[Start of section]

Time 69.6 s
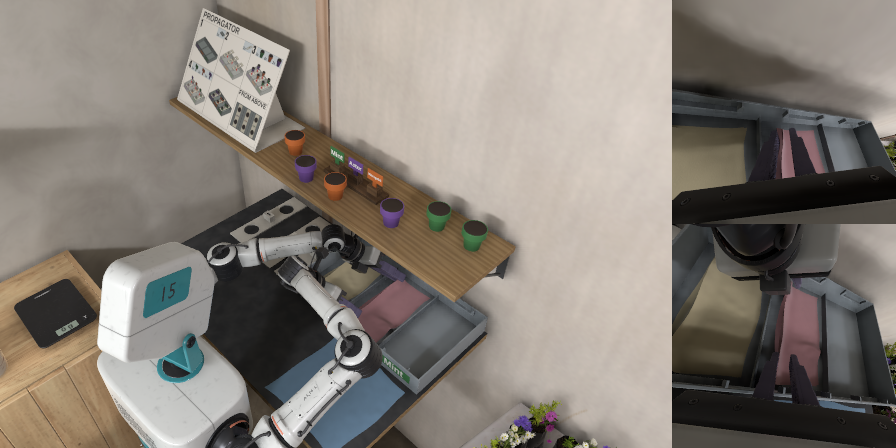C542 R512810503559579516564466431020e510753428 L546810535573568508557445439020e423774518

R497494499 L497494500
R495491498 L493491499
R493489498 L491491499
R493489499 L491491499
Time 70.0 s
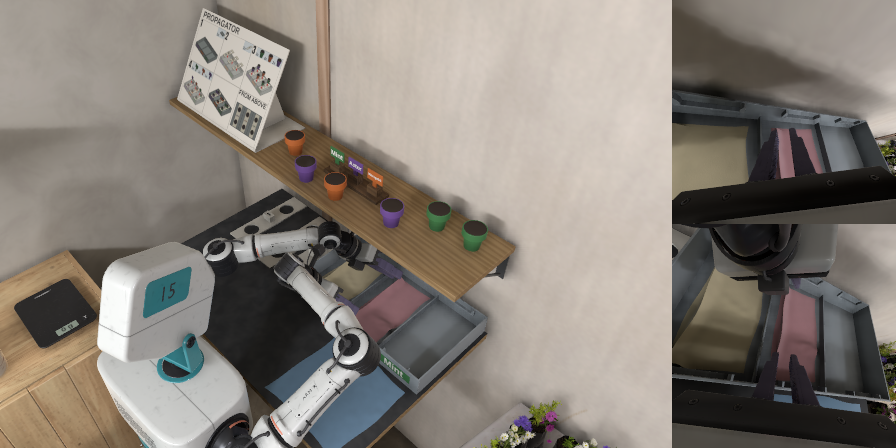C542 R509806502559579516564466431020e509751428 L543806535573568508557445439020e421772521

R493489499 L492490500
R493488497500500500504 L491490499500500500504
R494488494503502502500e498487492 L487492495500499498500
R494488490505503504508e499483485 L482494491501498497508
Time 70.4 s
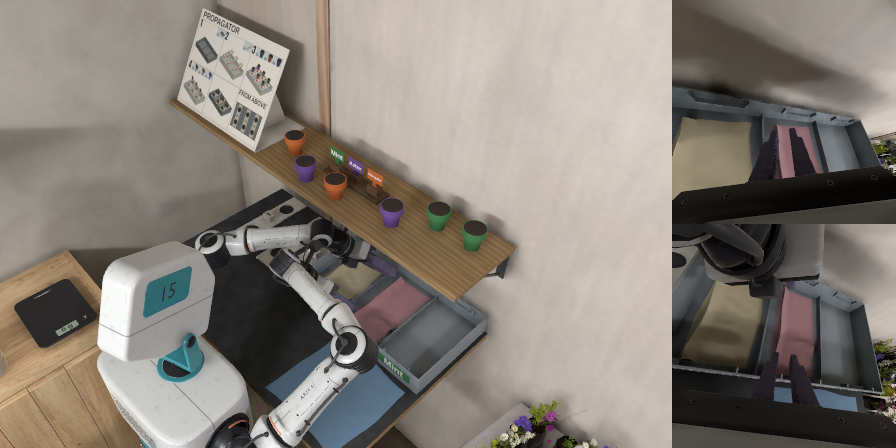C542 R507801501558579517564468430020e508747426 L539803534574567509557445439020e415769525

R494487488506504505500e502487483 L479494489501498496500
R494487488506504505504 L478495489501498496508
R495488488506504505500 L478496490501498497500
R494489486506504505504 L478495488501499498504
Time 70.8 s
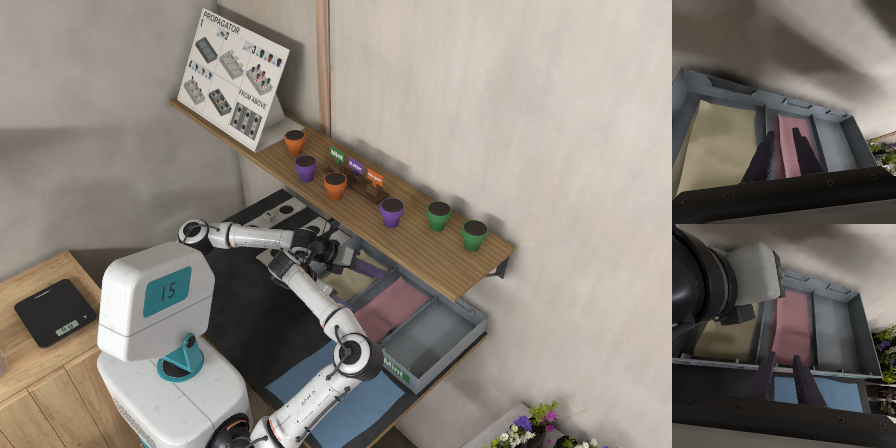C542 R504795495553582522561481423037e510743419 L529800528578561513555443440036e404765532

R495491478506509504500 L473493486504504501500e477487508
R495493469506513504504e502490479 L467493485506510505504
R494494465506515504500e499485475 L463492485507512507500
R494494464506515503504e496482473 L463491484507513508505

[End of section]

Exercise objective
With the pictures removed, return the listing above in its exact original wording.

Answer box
Time 69.6 s
C542 R512810503559579516564466431020e510753428 L546810535573568508557445439020e423774518

R497494499 L497494500
R495491498 L493491499
R493489498 L491491499
R493489499 L491491499
Time 70.0 s
C542 R509806502559579516564466431020e509751428 L543806535573568508557445439020e421772521

R493489499 L492490500
R493488497500500500504 L491490499500500500504
R494488494503502502500e498487492 L487492495500499498500
R494488490505503504508e499483485 L482494491501498497508
Time 70.4 s
C542 R507801501558579517564468430020e508747426 L539803534574567509557445439020e415769525

R494487488506504505500e502487483 L479494489501498496500
R494487488506504505504 L478495489501498496508
R495488488506504505500 L478496490501498497500
R494489486506504505504 L478495488501499498504
Time 70.8 s
C542 R504795495553582522561481423037e510743419 L529800528578561513555443440036e404765532

R495491478506509504500 L473493486504504501500e477487508
R495493469506513504504e502490479 L467493485506510505504
R494494465506515504500e499485475 L463492485507512507500
R494494464506515503504e496482473 L463491484507513508505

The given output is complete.